Colombian soccer, for instance, didn't become a unifier until drug money infused the sport with new life. Pablo Escobar was the insatiable villain that once had soccer referee murdered, but at the same time, the inflexible moralist who never would have allowed the underworld to kill Andres Escobar for his World Cup mistake.
Colombian society became a farce because of Pablo's drug ring, yes. But it descended into chaos when he died. Andres Escobar's death was an epic tragedy, yes, but an honest look at the situation leaves his story obscured by the sprawling contradictions that emerge when you examine its roots.
"Colombia had lost control of her streets," says Escobar's former national team coach, Francisco Maturana. "And any society built on a defective foundation is destined to collapse."

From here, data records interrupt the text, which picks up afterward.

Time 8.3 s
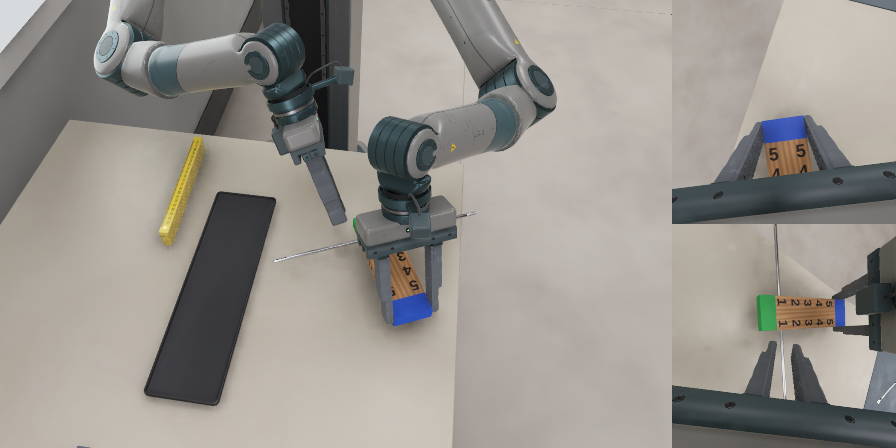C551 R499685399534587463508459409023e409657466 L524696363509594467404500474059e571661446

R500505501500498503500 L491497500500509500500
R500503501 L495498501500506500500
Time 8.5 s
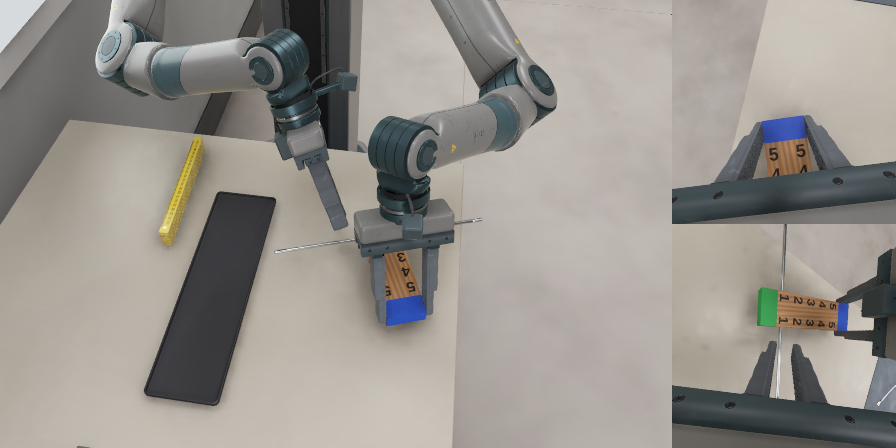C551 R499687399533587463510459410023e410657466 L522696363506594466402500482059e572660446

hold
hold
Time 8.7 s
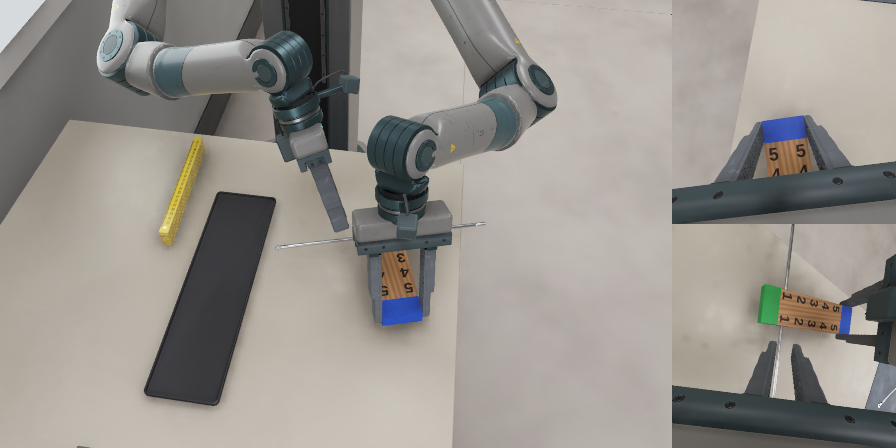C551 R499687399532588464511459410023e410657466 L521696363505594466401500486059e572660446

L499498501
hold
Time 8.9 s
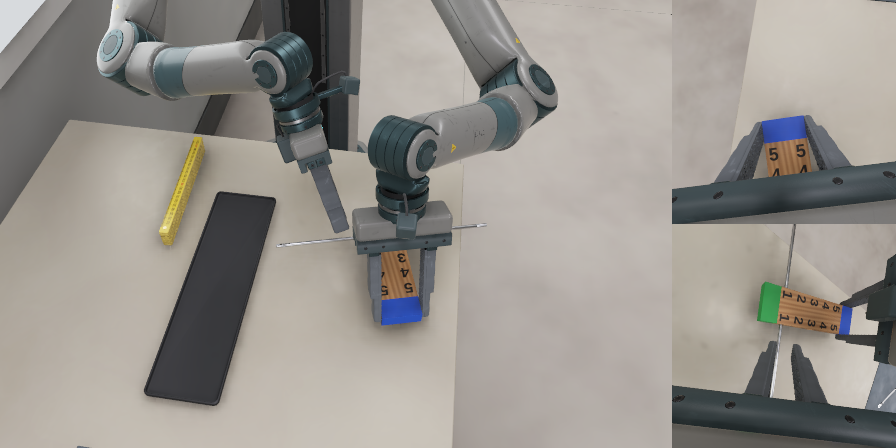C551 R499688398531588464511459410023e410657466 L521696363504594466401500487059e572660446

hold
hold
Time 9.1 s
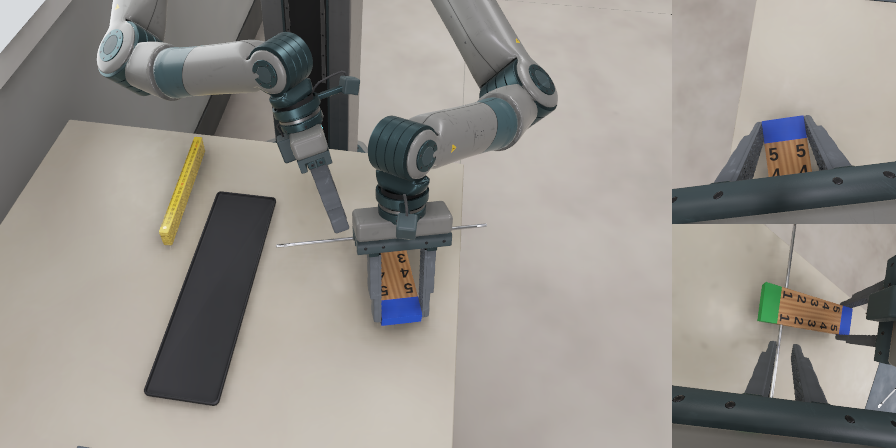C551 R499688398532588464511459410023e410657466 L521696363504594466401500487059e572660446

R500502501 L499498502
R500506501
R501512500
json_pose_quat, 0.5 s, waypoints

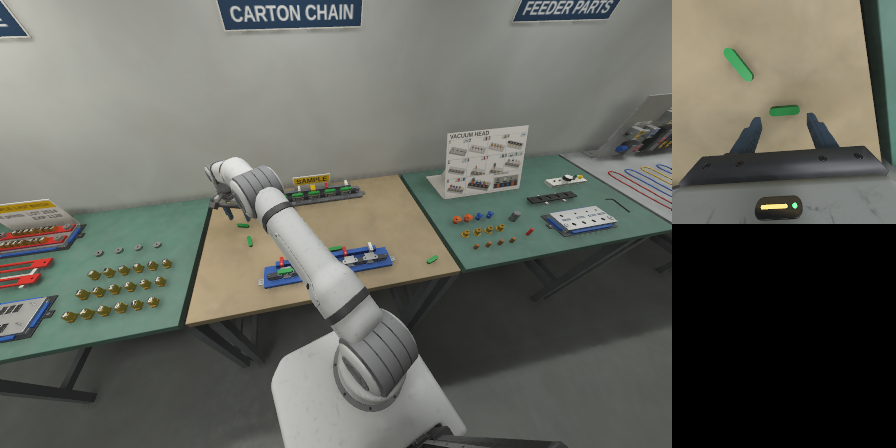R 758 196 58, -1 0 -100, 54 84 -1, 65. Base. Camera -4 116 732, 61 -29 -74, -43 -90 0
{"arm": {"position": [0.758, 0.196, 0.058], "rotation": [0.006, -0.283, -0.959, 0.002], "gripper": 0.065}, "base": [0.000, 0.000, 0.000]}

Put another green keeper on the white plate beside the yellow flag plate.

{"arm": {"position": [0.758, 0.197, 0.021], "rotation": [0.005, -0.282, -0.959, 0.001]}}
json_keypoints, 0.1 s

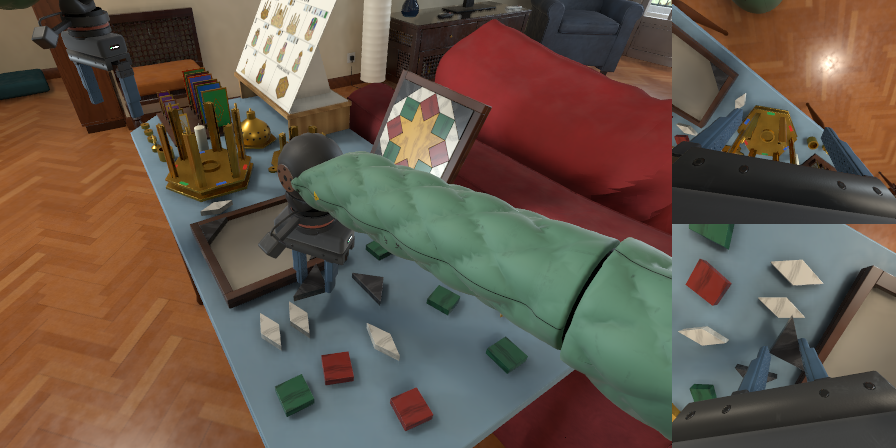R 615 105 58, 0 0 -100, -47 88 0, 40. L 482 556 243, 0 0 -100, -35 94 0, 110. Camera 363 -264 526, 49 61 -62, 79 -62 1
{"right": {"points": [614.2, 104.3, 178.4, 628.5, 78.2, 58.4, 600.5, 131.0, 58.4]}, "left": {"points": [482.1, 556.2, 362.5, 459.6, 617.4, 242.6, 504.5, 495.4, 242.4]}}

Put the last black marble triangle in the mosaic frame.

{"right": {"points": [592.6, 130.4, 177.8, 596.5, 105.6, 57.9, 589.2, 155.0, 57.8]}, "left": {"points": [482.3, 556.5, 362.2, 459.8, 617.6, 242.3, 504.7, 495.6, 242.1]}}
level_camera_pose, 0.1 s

Drugs left Colombia replete with the funding required to compete on a world stage in soccer, but when Pablo Escobar met his inevitable end, a society emerged that was too unstable to sustain itself. As his coach Maturana explains in the film's most poignant moment, "Our society believes that soccer killed Andres. No. Andres was a soccer player killed by society."
Not killed by drugs. By society. A culture that fell into an inevitable trap, where drugs brought real, positive changes, and good and evil became blurred. Pablo Escobar used to ask government officials, "Silver or lead?" As in, accept our bribes, or face our bullets. But Colombians never really had a choice. They got both.
For years and years, Pablo was good and evil personified. Then, when his reign expired, the rest of Colombians were left to reconcile his morality with their own ends. A dictatorship became a democracy full of dictators. Does that make Pablo the cause, or the only one that could have prevented it? It's the sort of cruel, impossible question that most of us are too ignorant to even ask.
How do you take a film about one of the most profound, unmitigated tragedies in sports history, and make it about morality's inevitable gray area, and the implications that can have on a culture? It takes breathtaking audacity to try, but Jeff and Michael Zimbalist pulled it off.
It's different than anything ESPN has done with 30 for 30, and better most any documentary you'll find anywhere. So, if you haven't seen it, make the time. Buy the DVD, find it online, whatever. It's all worth it. But don't expect any easy answers.